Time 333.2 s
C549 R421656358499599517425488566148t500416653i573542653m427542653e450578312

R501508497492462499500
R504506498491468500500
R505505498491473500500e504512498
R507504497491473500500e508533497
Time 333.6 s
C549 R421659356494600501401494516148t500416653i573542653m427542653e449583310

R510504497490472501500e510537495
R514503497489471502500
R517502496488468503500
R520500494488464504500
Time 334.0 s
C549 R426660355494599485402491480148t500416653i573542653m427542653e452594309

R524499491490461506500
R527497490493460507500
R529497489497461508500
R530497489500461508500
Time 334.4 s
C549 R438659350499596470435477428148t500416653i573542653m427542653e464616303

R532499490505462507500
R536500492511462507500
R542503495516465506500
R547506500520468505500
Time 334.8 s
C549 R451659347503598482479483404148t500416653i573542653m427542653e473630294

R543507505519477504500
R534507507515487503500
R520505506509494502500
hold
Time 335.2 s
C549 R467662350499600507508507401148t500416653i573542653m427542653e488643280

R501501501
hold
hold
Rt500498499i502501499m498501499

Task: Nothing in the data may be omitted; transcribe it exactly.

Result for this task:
Time 333.2 s
C549 R421656358499599517425488566148t500416653i573542653m427542653e450578312

R501508497492462499500
R504506498491468500500
R505505498491473500500e504512498
R507504497491473500500e508533497
Time 333.6 s
C549 R421659356494600501401494516148t500416653i573542653m427542653e449583310

R510504497490472501500e510537495
R514503497489471502500
R517502496488468503500
R520500494488464504500
Time 334.0 s
C549 R426660355494599485402491480148t500416653i573542653m427542653e452594309

R524499491490461506500
R527497490493460507500
R529497489497461508500
R530497489500461508500
Time 334.4 s
C549 R438659350499596470435477428148t500416653i573542653m427542653e464616303

R532499490505462507500
R536500492511462507500
R542503495516465506500
R547506500520468505500
Time 334.8 s
C549 R451659347503598482479483404148t500416653i573542653m427542653e473630294

R543507505519477504500
R534507507515487503500
R520505506509494502500
hold
Time 335.2 s
C549 R467662350499600507508507401148t500416653i573542653m427542653e488643280

R501501501
hold
hold
Rt500498499i502501499m498501499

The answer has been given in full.